Cliff Stoll is an astronomer working at Lawrence Berkeley Labs. In his lean time, he is tasked with managing the several computer systems at the labs, which are networked to multiple computer systems outside, giving access to scientists who may be anywhere in the world. An early version of what is now the internet.

He notices a 75c accounting mismatch, and starts down a deep rabbit hole to trace it, culminating in tracking the activities of an ingenious and resourceful hacker who uses the LBL computers as a gateway to gain access to several sensitive military and security computers in an attempt to steal information from them.

Playing an elaborate game of cat-and-mouse, the author does not cut off the hacker, but logs every activity of his on both LBL’s computers and every computer accessed through LBL. He even plants fake data as a honey trap to lure the hacker. His detailed tracking efforts gets the attention of FBI, CIA, and West German police, who all work to corner his unseen adversary.
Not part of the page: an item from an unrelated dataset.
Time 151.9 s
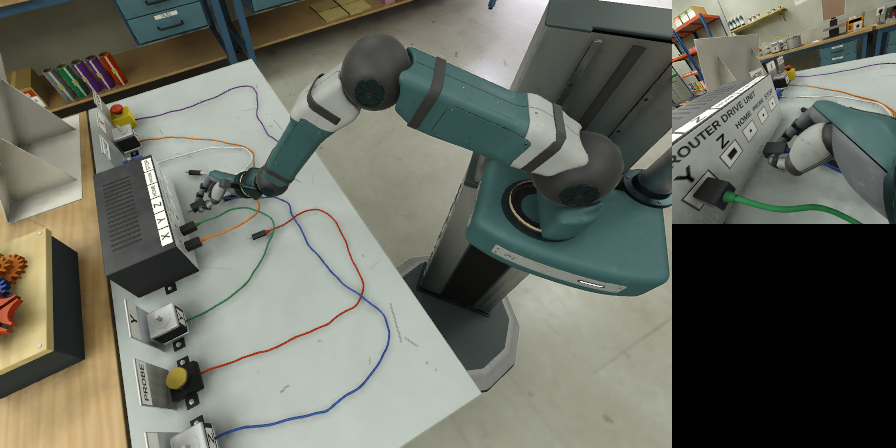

This book gives a great insight into the fledgling days of the internet, when it was just a handful of rag-tag mainframes talking disparate languages and running a myriad set of operating systems. Computer security, such as it was, was rudimentary at best, but mostly non-existent.

A abbreviated version of this book appeared as a “book section” in a Readers’ Digest in the 90’s, which encouraged a lot of readers (including me) to get interested in computer networks. The writing style is conversational and engaging. It almost reads like a mystery, detective or spy novel, but it’s so much more exciting because it’s all true. An excellent read.